Consider the variation where we ask for smooth manifolds and smooth fiber bundles. Then I claim that $R$ is not finitely generated.

The starting observation is that if $F \to E \xrightarrow{p} B$ is a smooth fiber bundle then

$$0 \to \text{ker}(p) \to T(E) \to p^{\ast}(T(B)) \to 0$$

gives a splitting of the tangent bundle of $E$. There are cohomological obstructions to such splittings existing in general, which we can compute. The upshot is that if $E$ is a simply connected (so it has no nontrivial covers) closed smooth manifold whose tangent bundle has no nontrivial subbundles, then $[E]$ does not participate in any of the interesting relations defining $R$, and in particular cannot lie in the subring of $R$ generated by manifolds of dimension smaller than $\dim E$. Hence to show that $R$ is not finitely generated it suffices to write down a sequence of such $E$ of arbitrarily large dimension.

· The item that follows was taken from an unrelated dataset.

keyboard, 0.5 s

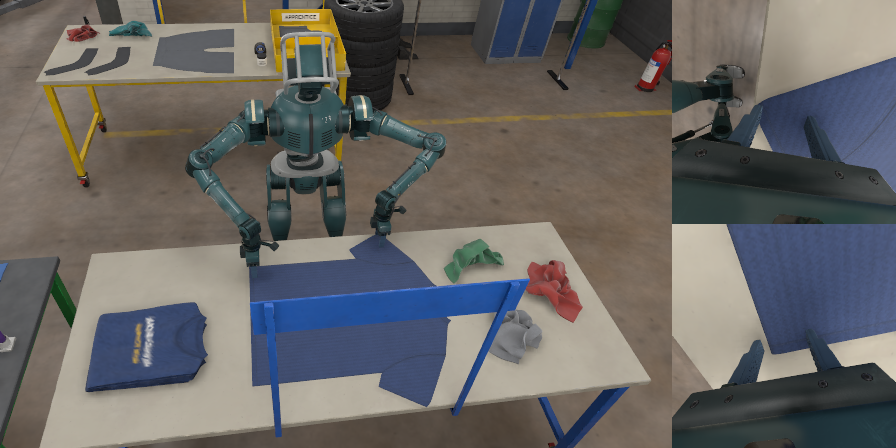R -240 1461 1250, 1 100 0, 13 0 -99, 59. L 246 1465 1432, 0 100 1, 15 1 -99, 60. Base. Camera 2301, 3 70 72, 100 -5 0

But this is standard: we can take the even-dimensional spheres $S^{2n}$. First, observe that because $S^{2n}$ is simply connected, it has no nontrivial covering spaces, and in addition every real vector bundle over $S^{2n}$ is orientable, hence has well-defined Euler classes (after picking an orientation). Second, the Euler class $e(T)$ of the tangent bundle is $2$ times a generator of $H^{2n}(S^{2n})$, and in particular does not vanish. Since the Euler class is multiplicative with respect to direct sum, if $T = T_1 \oplus T_2$ is a nontrivial splitting of the tangent bundle then $e(T) = e(T_1) e(T_2)$. But the cohomology groups that $e(T_1)$ and $e(T_2)$ live in both vanish for $S^{2n}$; contradiction. Hence the tangent bundle of $S^{2n}$ admits no nontrivial splittings, and so $S^{2n}$ is not the total space of any nontrivial smooth fiber bundle of closed smooth manifolds.

(Maybe this argument can be rescued in the topological setting using tangent microbundles?)

(Strictly speaking this argument's not quite complete: we also need to show that there aren't any interesting bundles with total space the disjoint union of $S^{2n}$ with something else. But fiber bundle maps $p : E \to B$ are open, so the image of $S^{2n}$ under such a map is a connected component of the base, and we can restrict our attention to this connected component without loss of generality. Then $E$ breaks up, as a fiber bundle, as a disjoint union of $S^{2n}$ and whatever else, and we can restrict our attention to $S^{2n}$ again without loss of generality. In other words, in the defining relations we can assume that $E$ and $B$ are both connected without loss of generality.)